"Real Housewives of Atlanta," "Basketball Wives," "Love and Hip Hop" and now "Married to Medicine." These reality television shows have a lot in common: They all have a majority black cast, starring women. People love them and love to hate them.
"Like oh my God, they're on TV and I can't believe they're making us look bad," Married to Medicine cast member Quad Webb-Lunceford said. "I'm still the same person; I just have a different platform. I'm just on TV."
Quad Webb-Lunceford (known on the show as "Quad") stars on the new Bravo TV series "Married to Medicine." The show has been a ratings success so far, but before it even aired it was pretty controversial. As the previews made their rounds, so did a petition to get it canceled with thousands of signatures.
"I think that it's already expected for us to act a certain way and when we look at other races, they have not been coined to be the loud person or the person who may have an irate behavior at times or rolling their necks but they do. They do the same things we do," Quad said.

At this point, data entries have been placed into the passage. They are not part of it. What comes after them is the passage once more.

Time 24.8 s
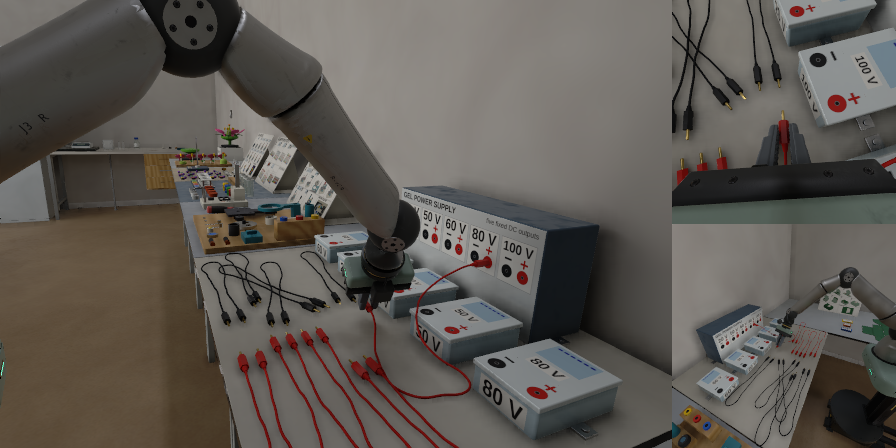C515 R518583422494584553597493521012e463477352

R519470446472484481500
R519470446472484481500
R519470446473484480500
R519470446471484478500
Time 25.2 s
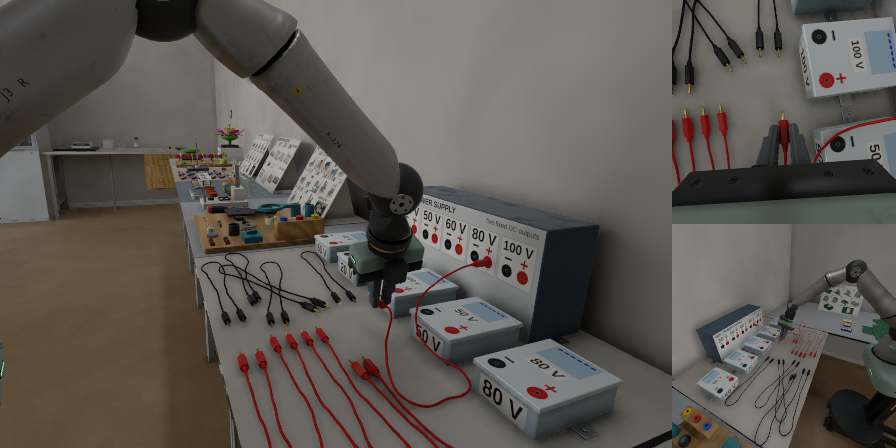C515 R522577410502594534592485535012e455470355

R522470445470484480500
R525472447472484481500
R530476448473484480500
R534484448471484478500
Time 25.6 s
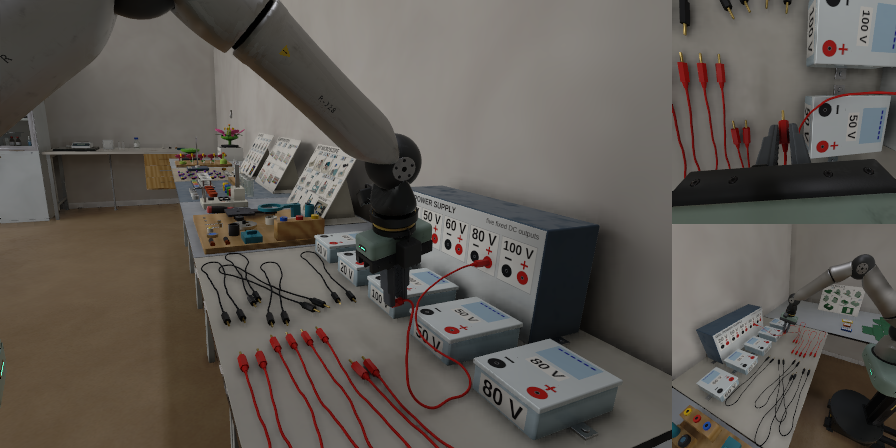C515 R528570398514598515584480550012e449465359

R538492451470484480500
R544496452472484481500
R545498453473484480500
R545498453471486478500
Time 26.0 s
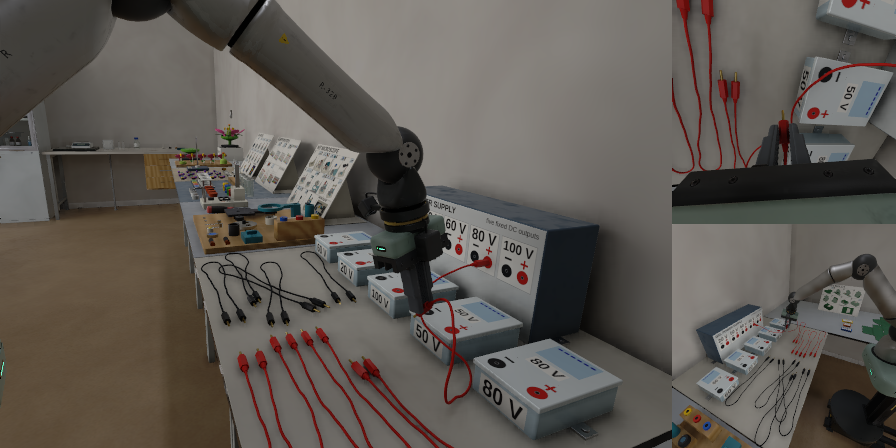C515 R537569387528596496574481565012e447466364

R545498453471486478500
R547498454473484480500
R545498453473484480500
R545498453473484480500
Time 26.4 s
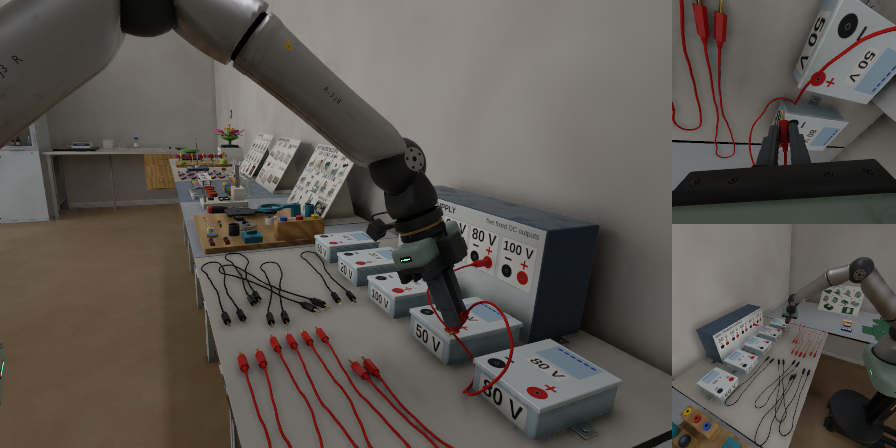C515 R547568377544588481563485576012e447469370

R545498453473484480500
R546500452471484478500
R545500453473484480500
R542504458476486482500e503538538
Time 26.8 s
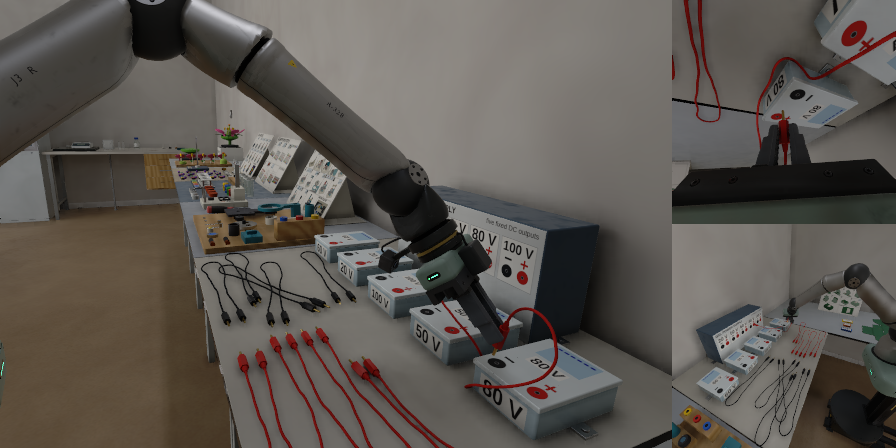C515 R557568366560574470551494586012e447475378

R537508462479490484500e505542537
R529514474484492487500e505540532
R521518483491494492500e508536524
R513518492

After seeing a fight scene in the previews, people wanted the show stopped because they felt it would shine a bad light on the black community and women.
Dr. Ladrica Menson-Furr is currently the Interim Director of African and African American Studies at the University of Memphis. She said she doesn't agree with the controversy, but she gets it. "The idea of stereotypes particularly when it comes to African American women is a struggle that we've had for not decades but for centuries," Dr. Menson-Furr said.
Dr. Menson-Furr is no stranger to these shows. She studies them on a scholarly level and watches many of them for entertainment. She said there's a fine line when it comes to whether or not these shows perpetuate stereotypes or are strictly entertainment.
Dr. Gail Murray teaches a course at Rhodes College on Black and White women in the South. For her, the line is not so fine, at all.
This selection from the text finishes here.